C'mon now, asking King to give up boomer cultural references is like asking him to give up air.
― papal hotwife (milo z), Sunday, 16 June 2024 22:36 (three months ago) link
yeah that seems kinda rude
― werewolves of laudanum (VegemiteGrrl), Sunday, 16 June 2024 22:43 (three months ago) link
The cultural references didn't bother me, and some of the Holly character stuff is handled pretty well, if not to justify King's ongoing fascination with her. But the never-ending Covid/lockdown/MAGA stuff was so tedious, and comes across quite clearly as King venting his spleen over the covidiots and anti-vaxxers he comes across on social media (and maybe IRL too). I mean, did people really bring up the specific vaccine they got as a conversation starter like that?
The villains were probably the most interesting thing in the story but I felt their potential was squandered. And I have NO idea what he was going for with those poetry/book deal subplots...
― Duane Barry, Monday, 17 June 2024 11:19 (three months ago) link
People really did bring up the particular vaccines they got like that.

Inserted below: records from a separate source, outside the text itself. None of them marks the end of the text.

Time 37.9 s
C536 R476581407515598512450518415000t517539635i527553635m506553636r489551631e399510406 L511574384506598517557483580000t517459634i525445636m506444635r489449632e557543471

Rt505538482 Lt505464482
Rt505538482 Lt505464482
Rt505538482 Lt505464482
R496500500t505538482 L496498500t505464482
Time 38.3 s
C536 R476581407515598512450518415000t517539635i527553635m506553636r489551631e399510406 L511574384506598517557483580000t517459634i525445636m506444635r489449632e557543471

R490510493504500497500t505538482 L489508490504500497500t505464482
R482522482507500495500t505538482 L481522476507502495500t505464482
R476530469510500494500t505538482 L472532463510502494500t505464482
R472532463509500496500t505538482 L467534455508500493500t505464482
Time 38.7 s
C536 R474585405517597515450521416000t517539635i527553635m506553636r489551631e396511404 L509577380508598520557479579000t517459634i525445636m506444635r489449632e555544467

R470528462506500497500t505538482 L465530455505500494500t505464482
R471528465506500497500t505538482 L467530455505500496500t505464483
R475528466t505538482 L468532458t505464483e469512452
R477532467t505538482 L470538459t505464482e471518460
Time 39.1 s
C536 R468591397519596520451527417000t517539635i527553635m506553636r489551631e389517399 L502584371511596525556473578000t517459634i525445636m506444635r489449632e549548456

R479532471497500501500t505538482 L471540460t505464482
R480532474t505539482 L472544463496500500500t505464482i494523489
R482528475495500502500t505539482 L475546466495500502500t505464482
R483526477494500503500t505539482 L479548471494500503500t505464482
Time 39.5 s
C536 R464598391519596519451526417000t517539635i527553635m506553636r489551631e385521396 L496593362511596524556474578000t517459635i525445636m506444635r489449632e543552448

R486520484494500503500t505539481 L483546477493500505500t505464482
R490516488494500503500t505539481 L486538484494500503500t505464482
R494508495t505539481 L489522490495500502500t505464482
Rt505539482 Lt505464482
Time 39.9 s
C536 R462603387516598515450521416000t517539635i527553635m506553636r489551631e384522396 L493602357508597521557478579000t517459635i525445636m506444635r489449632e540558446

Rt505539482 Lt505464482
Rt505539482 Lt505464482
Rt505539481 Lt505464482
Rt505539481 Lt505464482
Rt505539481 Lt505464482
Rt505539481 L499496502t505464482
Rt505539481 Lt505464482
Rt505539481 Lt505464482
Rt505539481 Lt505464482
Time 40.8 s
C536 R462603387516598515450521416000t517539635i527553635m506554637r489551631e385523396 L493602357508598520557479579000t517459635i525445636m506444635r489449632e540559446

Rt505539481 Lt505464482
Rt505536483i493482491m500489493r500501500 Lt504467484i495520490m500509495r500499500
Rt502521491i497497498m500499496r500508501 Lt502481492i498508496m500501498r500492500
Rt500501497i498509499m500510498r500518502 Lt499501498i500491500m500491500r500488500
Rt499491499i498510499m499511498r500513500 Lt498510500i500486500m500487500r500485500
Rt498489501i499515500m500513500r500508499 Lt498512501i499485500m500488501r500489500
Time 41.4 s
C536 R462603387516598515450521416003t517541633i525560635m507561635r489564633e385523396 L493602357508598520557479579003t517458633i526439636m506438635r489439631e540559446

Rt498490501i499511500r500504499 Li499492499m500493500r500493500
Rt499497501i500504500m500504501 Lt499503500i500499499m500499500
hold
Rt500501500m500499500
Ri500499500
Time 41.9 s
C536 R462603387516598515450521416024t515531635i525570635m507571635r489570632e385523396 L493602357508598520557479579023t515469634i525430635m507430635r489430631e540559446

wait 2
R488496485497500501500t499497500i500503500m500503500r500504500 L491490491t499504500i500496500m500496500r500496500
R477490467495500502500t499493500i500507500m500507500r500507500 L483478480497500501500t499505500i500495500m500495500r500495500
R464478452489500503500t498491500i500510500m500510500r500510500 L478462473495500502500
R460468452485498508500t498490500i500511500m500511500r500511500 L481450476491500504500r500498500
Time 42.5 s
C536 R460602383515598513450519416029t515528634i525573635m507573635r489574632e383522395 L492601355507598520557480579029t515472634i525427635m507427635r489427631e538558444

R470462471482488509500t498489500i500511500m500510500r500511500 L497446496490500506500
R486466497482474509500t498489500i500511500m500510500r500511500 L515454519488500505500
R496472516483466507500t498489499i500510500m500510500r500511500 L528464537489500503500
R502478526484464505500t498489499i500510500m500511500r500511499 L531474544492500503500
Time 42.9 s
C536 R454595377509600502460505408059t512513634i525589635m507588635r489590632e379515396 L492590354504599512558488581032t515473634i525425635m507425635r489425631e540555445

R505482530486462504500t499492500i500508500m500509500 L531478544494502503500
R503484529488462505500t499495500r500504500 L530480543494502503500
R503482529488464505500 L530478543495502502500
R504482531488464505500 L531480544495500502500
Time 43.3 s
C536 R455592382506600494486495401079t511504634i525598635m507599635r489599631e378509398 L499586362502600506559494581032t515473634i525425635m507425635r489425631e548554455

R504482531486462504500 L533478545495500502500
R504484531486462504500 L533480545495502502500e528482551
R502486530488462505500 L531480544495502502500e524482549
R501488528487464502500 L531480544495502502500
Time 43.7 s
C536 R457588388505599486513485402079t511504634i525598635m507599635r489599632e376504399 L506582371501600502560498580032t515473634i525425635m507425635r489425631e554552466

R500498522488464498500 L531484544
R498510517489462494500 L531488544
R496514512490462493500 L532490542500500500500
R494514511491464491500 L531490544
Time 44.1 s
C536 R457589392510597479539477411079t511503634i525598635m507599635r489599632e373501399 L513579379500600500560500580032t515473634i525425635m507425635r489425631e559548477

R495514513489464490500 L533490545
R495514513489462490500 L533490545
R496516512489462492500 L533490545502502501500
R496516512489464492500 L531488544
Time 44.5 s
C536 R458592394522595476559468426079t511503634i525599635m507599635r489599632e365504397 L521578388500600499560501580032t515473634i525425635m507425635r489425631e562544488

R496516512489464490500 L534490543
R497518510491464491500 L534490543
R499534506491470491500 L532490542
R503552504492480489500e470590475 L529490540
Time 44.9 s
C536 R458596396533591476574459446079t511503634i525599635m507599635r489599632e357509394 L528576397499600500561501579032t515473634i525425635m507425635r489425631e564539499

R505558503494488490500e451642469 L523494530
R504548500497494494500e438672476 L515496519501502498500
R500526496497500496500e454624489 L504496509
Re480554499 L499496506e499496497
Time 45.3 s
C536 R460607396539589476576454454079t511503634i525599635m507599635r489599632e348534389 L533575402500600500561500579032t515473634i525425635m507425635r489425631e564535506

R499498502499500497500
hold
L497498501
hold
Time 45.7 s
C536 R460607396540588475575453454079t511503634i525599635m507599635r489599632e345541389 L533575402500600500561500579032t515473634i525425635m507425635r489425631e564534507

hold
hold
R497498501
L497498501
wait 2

― Marten Broadcloak, mild-mannered GOP congressman (Raymond Cummings), Monday, 17 June 2024 11:21 (three months ago) link
Fair enough, it just wasn't my experience! Holly's reactions did sometimes feel realistic, given her hypochondria, it just wasn't fun when it was happening every single paragraph
― Duane Barry, Monday, 17 June 2024 11:26 (three months ago) link
He can keep the boomer references but then maybe have the protagonists actually be boomers or make the stories period pieces instead of having middle-aged characters with the frame of reference of a septuagenarian There’s a funny review of the outsider that takes him to task for having the iirc mid-40s protagonist remember seeing on the news that John Lennon was shot; in the latest collection there’s a character younger than me who has never heard of apps or comments sections. It’s ridiculous. Stuff like this more than bloat/indulgence is what makes ppl conclude king became uneditable at some point I think. Holly is a great example, it’s obv fine to set fiction in the pandemic & objections to that are weird imo but king does it in the most hamfisted way imaginable. holly gibney is one of his worst characters (the depiction of neurodivergence is better than M-O-O-N but you can’t say much more) & I lost count of the number of times the narrative gives some variation on “holly has changed a lot since book one of this series”, it’s “character” “development” handled as clumsily as the covid stuff Having said that I had a pretty good time with you like it darker! Some real bangers, a few duds (Finn is a lesser in the death room with a different ethnic caricature)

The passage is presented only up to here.